I’m a bit of a tab hoarder. Firefox, thankfully, is pretty good about not using excessive resources for infrequently-accessed tabs, but when my Tab Counter extension told me I’d topped 300 tabs, I figured it was time to start a more serious diet plan. And what’s a diet without a scale? Here’s a script that I use to keep track of how many tabs I have open at a time, so I can measure my progress in the fight against my hoarding instincts.1
Firefox2 saves a sessionstore
file that contains information about
your windows and tabs. Unfortunately, that seems to be only saved when the
browser is closed. However, Firefox also saves3 a
$FIREFOX_PROFILE/sessionstore-backups/recovery.jsonlz4
with current data. This
is the file I used. file
tells us that .jsonlz4
is “Mozilla lz4
compressed data” – apparently they’re using a vaguely custom compression scheme
to store this data. I didn’t have any luck stripping the header and
decompressing it with the standalone lz4
tool, but Python proved workable.
Once I have the data, parsing it is fairly straightforward. I wound up running
the script once a day on a cronjob, frequently enough to give me that little
extra prod to close my tabs, and one day in…I’ve closed almost 30!
#!/usr/bin/env python
import lz4.block as lz4
import json
from datetime import date, timedelta
import urllib.parse
import shutil
RECOVERY_FILE="/home/chandler/.mozilla/firefox/cu3gxbtx.default-release/sessionstore-backups/recovery.jsonlz4"

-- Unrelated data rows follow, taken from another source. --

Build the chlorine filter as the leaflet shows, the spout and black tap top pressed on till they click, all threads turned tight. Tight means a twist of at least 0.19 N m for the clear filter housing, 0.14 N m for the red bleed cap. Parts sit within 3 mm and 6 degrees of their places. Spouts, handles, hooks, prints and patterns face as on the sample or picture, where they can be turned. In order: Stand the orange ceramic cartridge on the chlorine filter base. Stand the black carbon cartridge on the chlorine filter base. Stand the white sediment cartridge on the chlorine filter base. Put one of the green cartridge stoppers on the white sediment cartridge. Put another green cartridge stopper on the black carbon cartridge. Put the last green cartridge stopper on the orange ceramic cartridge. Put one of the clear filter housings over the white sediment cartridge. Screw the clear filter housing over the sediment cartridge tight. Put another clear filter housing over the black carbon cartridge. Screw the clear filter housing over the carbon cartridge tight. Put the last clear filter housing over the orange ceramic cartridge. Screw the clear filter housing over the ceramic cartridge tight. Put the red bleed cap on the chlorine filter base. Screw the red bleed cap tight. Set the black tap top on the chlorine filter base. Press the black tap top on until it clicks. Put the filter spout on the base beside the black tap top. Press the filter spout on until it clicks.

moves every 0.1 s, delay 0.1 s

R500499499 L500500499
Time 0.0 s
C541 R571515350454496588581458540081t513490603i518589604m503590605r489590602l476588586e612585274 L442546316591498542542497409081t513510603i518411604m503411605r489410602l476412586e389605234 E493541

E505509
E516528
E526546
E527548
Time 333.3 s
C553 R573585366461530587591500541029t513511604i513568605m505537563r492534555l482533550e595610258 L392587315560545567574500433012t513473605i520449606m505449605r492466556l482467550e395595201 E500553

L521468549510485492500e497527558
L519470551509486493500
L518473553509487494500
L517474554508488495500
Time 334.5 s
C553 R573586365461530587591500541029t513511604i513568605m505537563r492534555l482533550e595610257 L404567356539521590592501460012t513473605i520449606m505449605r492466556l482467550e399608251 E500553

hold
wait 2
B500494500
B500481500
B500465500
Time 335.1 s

today=date.today().isoformat()
# Take a snapshot of today's file
shutil.copy(RECOVERY_FILE, f"recovery-{today}.jsonlz4")
with open(f"recovery-{today}.jsonlz4", 'rb') as f:
assert f.read(8) == b'mozLz40\0'
today_data=json.loads(lz4.decompress(f.read()))
yesterday=(date.today() - timedelta(days=1)).isoformat()
with open(f"recovery-{yesterday}.jsonlz4", 'rb') as f:
assert f.read(8) == b'mozLz40\0'
yesterday_data=json.loads(lz4.decompress(f.read()))
def count_total_tabs(data):
return sum([len(window['tabs']) for window in data['windows']])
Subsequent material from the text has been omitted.